Bones are living tissues which means that throughout your life, your body breaks down old bone and makes new bone. As you age, it takes longer and longer for your body to make new bones, hence bone density loss and osteoporosis. Osteoporosis is a disease that causes the bones to become weak and brittle and increases the risk of a fracture. It often develops over time, and it may not cause noticeable symptoms until you break a bone.
Some factors, such as exercise and diet, can also impact your bone mass over time so it’s important to take steps to keep your bones strong and healthy as you age.
Here are five simple but effective ways to protect your bone health as you get older.
1. Maintain routine screenings
As you get older, your provider will start to screen you for osteoporosis with bone density tests. In general, women and individuals assigned female at birth should be screened starting at age 65 because they’re at higher risk, while men and individuals assigned male at birth should start getting bone density tests at age 70. A few other risk factors may warrant earlier testing though, so it’s important to talk to your healthcare provider if you:
- Take steroid medications such as prednisone
- Have a medical condition such as rheumatoid arthritis or diabetes, which are risk factors for osteoporosis
- Have had early menopause
- Break a bone at age 50 or older
If your bone density test, also known as a DEXA scan, is normal, then you can wait up to ten years before getting another one, depending on your individual risk factors. People diagnosed with low bone density (osteopenia) should have another screening within two to five years depending on severity, while those with osteoporosis should return for another test in two years.

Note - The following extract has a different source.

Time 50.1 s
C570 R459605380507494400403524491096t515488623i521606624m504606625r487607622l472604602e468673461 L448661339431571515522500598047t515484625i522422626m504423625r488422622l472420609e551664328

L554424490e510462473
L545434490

If you’re diagnosed with osteoporosis or osteopenia, your healthcare provider may recommend medication, lifestyle changes, or both. But keep in mind it’s generally easier to treat bone loss when it’s identified early, so do your best to stay on top of your routine medical visits.
2. Consume more calcium
You probably know that calcium is important for developing bones, but it’s just as crucial in preventing bone loss later on in life. The recommended dietary allowance is 1,000 milligrams of calcium per day for adults ages 19-50 and men and individuals assigned male at birth ages 51-70. Women and individuals assigned female at birth 51 and older and men 71 and older, who are at a higher risk of osteoporosis, should aim for 1,200 milligrams of calcium each day.
A cup of skim or one percent milk contains about 300 milligrams, but dairy products aren’t the only way to boost your calcium intake. Veggies like kale and broccoli, soy products such as tofu, dried figs, and calcium-fortified bread and juice can also help you reach your goal.

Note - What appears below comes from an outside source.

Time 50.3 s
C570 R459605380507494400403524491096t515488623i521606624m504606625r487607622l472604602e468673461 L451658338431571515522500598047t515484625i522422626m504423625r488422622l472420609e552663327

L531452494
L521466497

If you’re not able to meet your calcium needs through diet alone, your healthcare provider may recommend a calcium supplement. It’s important to consult your provider before taking any supplements though, to ensure that they’re safe, as supplements are not regulated by the FDA.
3. Increase your vitamin D intake
Vitamin D also plays an important role in your bone health, as your body can’t absorb calcium without it. If you’re deficient in vitamin D, your body will take calcium from your bones, which ultimately weakens them. A vitamin D deficiency can also stop your body from developing new bones.
It’s best to consume about 600 international units (IU) of vitamin D per day. Adults older than 71 should aim for 800 IU. Vitamin D-rich foods include fish such as salmon, mackerel, and tuna, mushrooms, beef liver, eggs, pork, and fortified milk and cereal. Getting outside in the sun can also help your body produce vitamin D. As with calcium, your provider may suggest additional supplements if your vitamin D levels are low.
4. Eat more protein
Increasing your protein intake can also keep your bones healthy and strong. Studies show insufficient protein can decrease calcium absorption and affect bone formation and breakdown rates. Healthy sources of protein include lean meats like poultry and fish, low-fat dairy products, eggs, beans and legumes, and nuts.
5. Exercise regularly
Exercise is a big part of overall well-being, including your bone health. Along with building muscles and encouraging better balance, which can prevent falls and fractures, regular exercise causes your body to make more bone.
Any type of exercise is beneficial, but to encourage bone health, focus on weight-bearing exercises such as brisk walking, hiking, jogging, or climbing stairs. Resistance exercises, including weight lifting and push-ups, can also help to strengthen your bones.
If you’re new to exercise or it’s been a while since you’ve done much physical activity, chat with your primary care provider about how to start incorporating more movement safely.